Two frustrated millionaire businessmen from Bodmin are threatening to defy the law and erect a controversial 250ft-high wind turbine without permission.
Graham and Ron Dingle claim council planners are doing their utmost to block their renewable energy bid at Callywith Farm and their latest demands could delay the project for up to a year.
The contentious turbine has brought opposition from Bodmin and Cardinham councils. The owners of Glynn Valley Crematorium have also raised objections, complaining that if the structure is allowed to go ahead it will distract mourners attending funerals.
But the brothers, who want the turbine to power a liquid waste recycling facility, say more than 100 local businesses have supported their plans.
Last month, Cornwall councillors deferred making a decision on the turbine application and instead want a meeting on site.
The angry brothers, who run a successful agricultural supply firm, say planning officers have now demanded they pay for a £40,000 ecological survey and impact study of the area which could take up to 12 months.
Graham Dingle said he and his brother were about to sign an agreement for the delivery of the American-made turbine this week, and are seriously considering erecting it without planning approval, even though it would be illegal to do so.
They are also prepared to lose out on government payments under the Feed-in Tariff scheme for small-scale renewable energy projects if the turbine is put up without consent.
Graham Dingle said: “We have spent over £50,000 on this project and it has been with Cornwall Council’s planning department in total for 51 weeks.
“We would be fully justified in going ahead with the project to put up the turbine without planning permission because we feel there is such a need for renewable energy.
“We know we won’t get any Feed-in Tariff payments without planning permission.
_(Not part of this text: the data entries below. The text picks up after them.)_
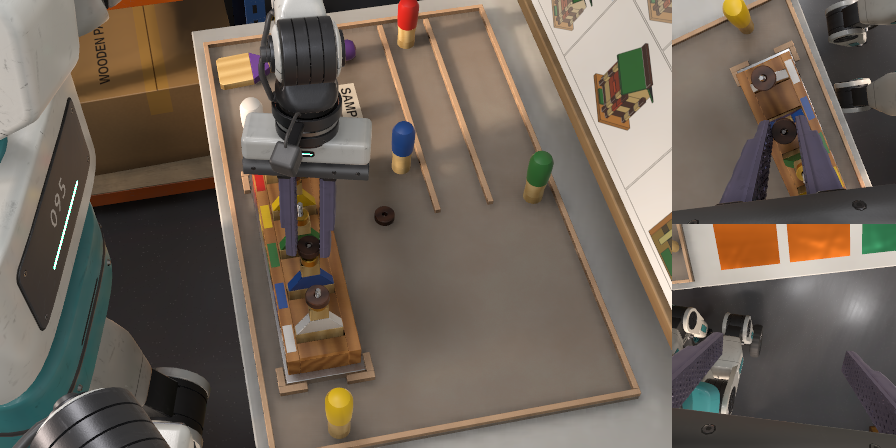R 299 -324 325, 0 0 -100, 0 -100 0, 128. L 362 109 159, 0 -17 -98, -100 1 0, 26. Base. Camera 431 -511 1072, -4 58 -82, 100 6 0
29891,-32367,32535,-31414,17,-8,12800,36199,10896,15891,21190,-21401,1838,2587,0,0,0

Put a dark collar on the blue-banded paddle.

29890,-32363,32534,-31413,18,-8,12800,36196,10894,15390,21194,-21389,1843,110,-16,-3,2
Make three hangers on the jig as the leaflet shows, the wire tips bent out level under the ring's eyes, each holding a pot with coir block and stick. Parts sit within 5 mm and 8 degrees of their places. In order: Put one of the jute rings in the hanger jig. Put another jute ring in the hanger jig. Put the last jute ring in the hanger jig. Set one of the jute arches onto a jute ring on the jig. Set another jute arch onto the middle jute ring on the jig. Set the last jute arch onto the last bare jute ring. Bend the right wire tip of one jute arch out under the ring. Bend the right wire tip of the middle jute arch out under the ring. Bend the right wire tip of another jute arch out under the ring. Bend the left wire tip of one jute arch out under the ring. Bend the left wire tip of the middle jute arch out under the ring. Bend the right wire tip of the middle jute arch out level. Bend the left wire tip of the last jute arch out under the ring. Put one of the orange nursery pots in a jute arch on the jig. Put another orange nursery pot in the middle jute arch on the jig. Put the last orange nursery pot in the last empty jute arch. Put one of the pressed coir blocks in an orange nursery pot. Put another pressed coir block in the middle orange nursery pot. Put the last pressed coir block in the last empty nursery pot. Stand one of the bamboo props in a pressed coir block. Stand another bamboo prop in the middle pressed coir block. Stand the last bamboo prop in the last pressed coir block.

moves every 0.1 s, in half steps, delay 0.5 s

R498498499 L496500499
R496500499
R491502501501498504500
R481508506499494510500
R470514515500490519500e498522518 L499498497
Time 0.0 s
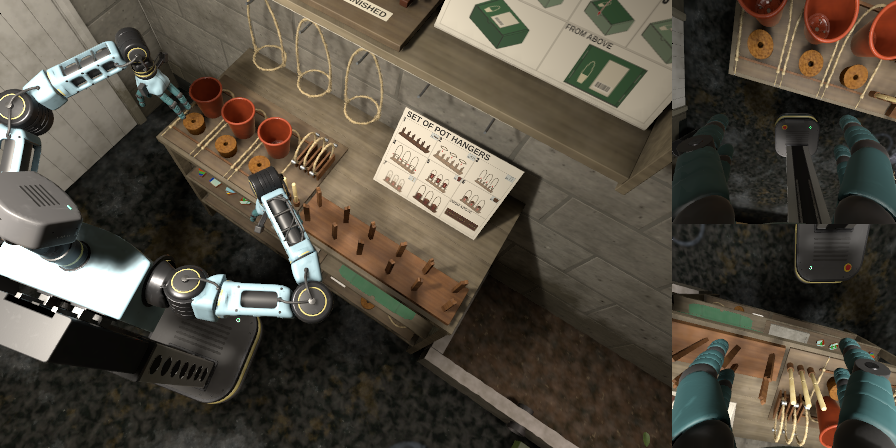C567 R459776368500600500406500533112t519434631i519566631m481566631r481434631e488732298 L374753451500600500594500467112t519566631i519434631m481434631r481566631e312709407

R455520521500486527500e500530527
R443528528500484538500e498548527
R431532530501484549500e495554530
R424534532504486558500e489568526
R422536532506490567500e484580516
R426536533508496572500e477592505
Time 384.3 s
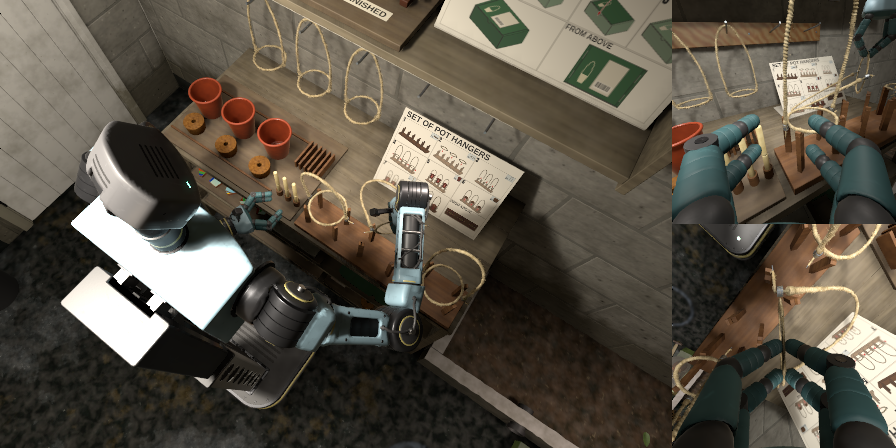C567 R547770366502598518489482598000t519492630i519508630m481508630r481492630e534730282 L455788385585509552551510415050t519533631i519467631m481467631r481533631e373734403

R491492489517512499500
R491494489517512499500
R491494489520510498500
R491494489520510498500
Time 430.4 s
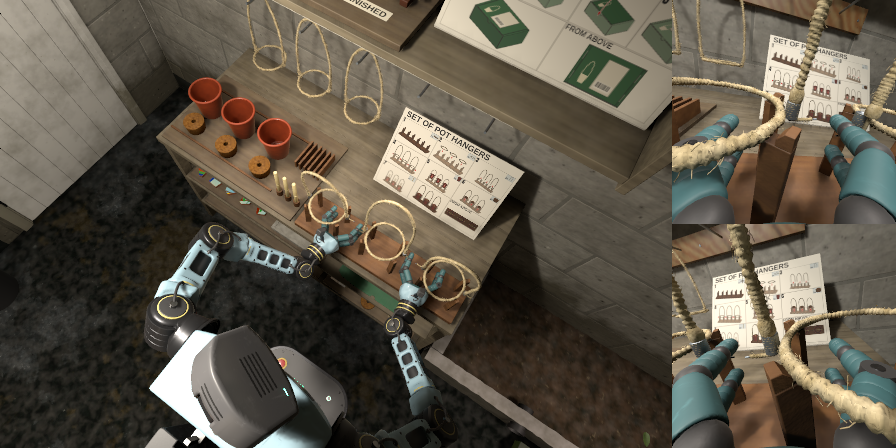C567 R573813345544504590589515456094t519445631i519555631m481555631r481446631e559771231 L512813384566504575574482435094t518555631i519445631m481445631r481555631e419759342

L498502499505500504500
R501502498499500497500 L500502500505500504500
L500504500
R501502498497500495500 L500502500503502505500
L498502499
We will finance the £1.3 million project ourselves – then let Cornwall Council take us to court and waste more taxpayers’ money,” said Mr Dingle.
The brothers have written to Energy Secretary Chris Hulne and Cornwall’s six MPs outlining their grievances with Cornwall Council and the threat to put up the turbine without permission.
Graham Dingle claimed a planning officer’s report to councillors was littered with inaccuracies, and even if the firm went ahead with the £40,000 surveys, there was no guarantee consent for the turbine would be granted.
Cornwall Council said this week that the Dingles’ application had raised issues and concerns and a site visit was scheduled.”The deferral of the item to a future committee agenda is also recommended,” said the spokeswoman.